SOLITUDINI INTERCONNESSE E IL TERRORE SENZA NOME
Vissuti emotivi evocabili nelle vittime del web, dalla paura al terrore.
Ho scelto un titolo “forte” per introdurre una prima riflessione su alcune parole e sul loro significato, parole che userò spesso nei miei interventi come paura, ansia, angoscia, terrore, parole che hanno senso e contenuto diversi e che credo sia meglio descrivere, per poi lasciarceli alle spalle ed entrare
“nel vivo” delle storie e della loro cronaca. Ma sapendo bene di ciò di cui si parla.
E mentre leggete, provate a chiedervi se vi ritrovate in un punto del nostro racconto, se qualcosa di ciò di cui si parla l’avete vissuto, o lo state vivendo, perché “siete caduti” in una trappola creata dal web… e questa, anche se per un poco, vi ha cambiato la vita.
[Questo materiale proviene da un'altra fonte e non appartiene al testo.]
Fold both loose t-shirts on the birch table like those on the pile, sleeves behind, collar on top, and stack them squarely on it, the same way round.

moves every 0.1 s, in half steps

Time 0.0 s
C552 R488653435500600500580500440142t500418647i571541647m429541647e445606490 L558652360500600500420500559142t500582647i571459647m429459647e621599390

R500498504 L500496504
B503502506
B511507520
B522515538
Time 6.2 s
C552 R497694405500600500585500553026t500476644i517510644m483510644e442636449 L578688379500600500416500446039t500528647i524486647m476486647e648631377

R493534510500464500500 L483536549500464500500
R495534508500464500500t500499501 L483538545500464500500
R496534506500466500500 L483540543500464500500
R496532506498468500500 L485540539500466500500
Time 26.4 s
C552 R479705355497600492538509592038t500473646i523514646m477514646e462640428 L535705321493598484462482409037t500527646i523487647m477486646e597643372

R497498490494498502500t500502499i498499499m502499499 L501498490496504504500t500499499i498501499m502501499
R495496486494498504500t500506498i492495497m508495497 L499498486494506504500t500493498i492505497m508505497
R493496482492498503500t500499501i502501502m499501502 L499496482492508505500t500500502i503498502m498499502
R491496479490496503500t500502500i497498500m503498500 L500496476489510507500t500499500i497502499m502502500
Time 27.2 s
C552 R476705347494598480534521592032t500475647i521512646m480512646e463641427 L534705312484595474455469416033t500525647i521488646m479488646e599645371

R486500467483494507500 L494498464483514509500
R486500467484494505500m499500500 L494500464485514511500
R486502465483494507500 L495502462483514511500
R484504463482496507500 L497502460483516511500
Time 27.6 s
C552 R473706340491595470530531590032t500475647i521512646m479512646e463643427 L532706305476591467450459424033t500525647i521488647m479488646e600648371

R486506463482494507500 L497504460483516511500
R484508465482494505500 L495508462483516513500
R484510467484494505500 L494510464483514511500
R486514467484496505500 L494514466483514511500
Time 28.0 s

Ho paura di ciò che so essere un pericolo. Risalendo alla radice del suo significato, si richiama al latino “pavor” a sua volta ricollegabile all’indoeuropeo “pat-“, cioè percuoto, opprimo, abbatto, calpesto (da cui “pavimento”). Mentre pànico che può sembrare simile nel suo “suono”, ha un’origine del tutto
diversa, richiamandosi al terrore suscitato da un dio, metà uomo e metà caprone, il dio Pan, che aggirandosi deforme nei boschi, atterriva le ninfe o i viandanti con la sua irruente imprevedibilità. Il panico è quindi il non-controllo che suscita il terrore.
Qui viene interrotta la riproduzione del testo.